A depression-era house on an abandoned Kentucky mountain farmstead.

We’d found our way there by accident (a wrong but serendipitous turn) and, needing to stretch our legs, stopped to explore. The door was off its hinges, window glass littered the floor, fallen plaster revealed rough lathing beneath, and spider webs spanned corners. Yet beneath the dirt were signs of a time when this had been a home. A place where people worked and played, laughed and cried and lived.

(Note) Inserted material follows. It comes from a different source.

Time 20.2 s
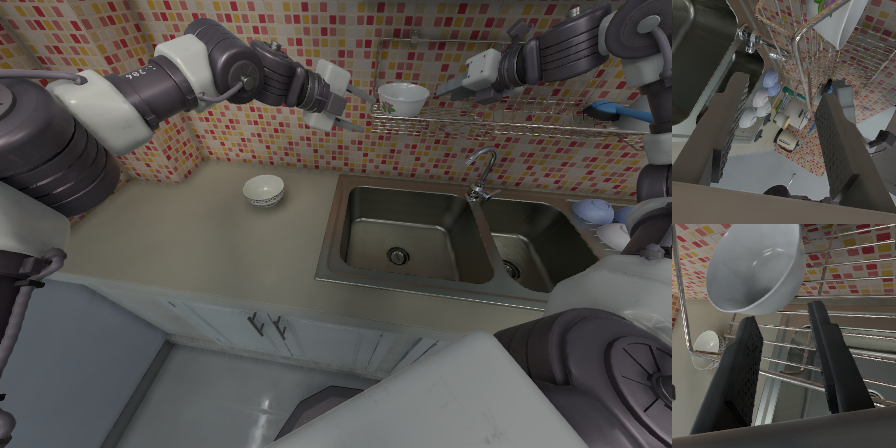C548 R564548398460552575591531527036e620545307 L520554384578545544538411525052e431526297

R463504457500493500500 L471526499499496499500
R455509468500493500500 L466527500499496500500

Beneath our feet the worn remnants of colorful linoleum, chosen by a wife to make her kitchen pretty. A chimney where decades back a family had gathered around a warm fire at Christmas. Scraps of once-charming wallpaper in what had been a bedroom, tatters of matching curtains at a window. Against one wall an old iron-tube bedstead, mattressless now, but in an earlier time a place of rest, love, possibly even birth and death.

Underneath a fallen cabinet door, scattered in the dirt, I found stuck-together picture postcards, yellowed receipts from the 1930s, nearly disintegrated newspaper clippings, a picture of a kitten cut from a calendar. Beneath all that, remnants of a cheap frame, and in it a small, sepia-tone photograph.

I lifted away the glass fragments. The photograph was so damaged I could scarcely make out the picture, but after wiping across it with my thumb, I could discern a couple (she standing, he seated), apparently young, certainly not wealthy. Perhaps her long, plain dress and carefully lifted hair showed this to be a wedding picture—though the gentleman (his hair center-parted like his full moustache) wore no collar or tie, only a rumpled jacket, vest, and black boots. Real people, I thought, who may once have lived in this house. Once happy, energetic, anticipating a new life on a new farm; now, barely discernable figures on a mildewed cardboard photo.

The marred image

When we human beings were first made, we were a very good and remarkably clear picture of God. We were, after all, designed to be quite like him. According to Genesis, God said, “ ‘Let us make man in our image, in our likeness’ ” (Genesis 1:26)—and so He did.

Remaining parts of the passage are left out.